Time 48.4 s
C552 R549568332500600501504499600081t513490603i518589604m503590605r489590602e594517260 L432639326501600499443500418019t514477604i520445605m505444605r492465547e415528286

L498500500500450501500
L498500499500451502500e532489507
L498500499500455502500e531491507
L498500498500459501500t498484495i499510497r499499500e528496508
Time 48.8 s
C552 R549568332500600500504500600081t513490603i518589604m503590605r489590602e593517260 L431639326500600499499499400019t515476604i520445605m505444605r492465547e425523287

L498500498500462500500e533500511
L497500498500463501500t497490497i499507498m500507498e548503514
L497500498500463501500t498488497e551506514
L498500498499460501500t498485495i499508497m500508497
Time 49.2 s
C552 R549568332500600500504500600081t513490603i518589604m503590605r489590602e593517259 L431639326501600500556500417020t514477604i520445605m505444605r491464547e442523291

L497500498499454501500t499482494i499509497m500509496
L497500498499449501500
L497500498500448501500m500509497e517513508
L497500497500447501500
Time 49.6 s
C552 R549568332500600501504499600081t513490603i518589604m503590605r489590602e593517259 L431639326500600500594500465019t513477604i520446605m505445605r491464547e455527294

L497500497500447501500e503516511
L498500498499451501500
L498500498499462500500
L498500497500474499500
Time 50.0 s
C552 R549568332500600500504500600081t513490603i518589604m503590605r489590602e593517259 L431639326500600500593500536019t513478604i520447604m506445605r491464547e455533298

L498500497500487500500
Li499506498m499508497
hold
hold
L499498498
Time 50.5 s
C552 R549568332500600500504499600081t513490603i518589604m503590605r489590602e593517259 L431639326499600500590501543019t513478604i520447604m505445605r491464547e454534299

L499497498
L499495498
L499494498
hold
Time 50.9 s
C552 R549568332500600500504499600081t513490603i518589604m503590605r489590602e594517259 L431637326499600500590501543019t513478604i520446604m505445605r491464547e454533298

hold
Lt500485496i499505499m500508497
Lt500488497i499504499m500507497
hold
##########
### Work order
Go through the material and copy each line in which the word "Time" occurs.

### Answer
Time 48.4 s
Time 48.8 s
Time 49.2 s
Time 49.6 s
Time 50.0 s
Time 50.5 s
Time 50.9 s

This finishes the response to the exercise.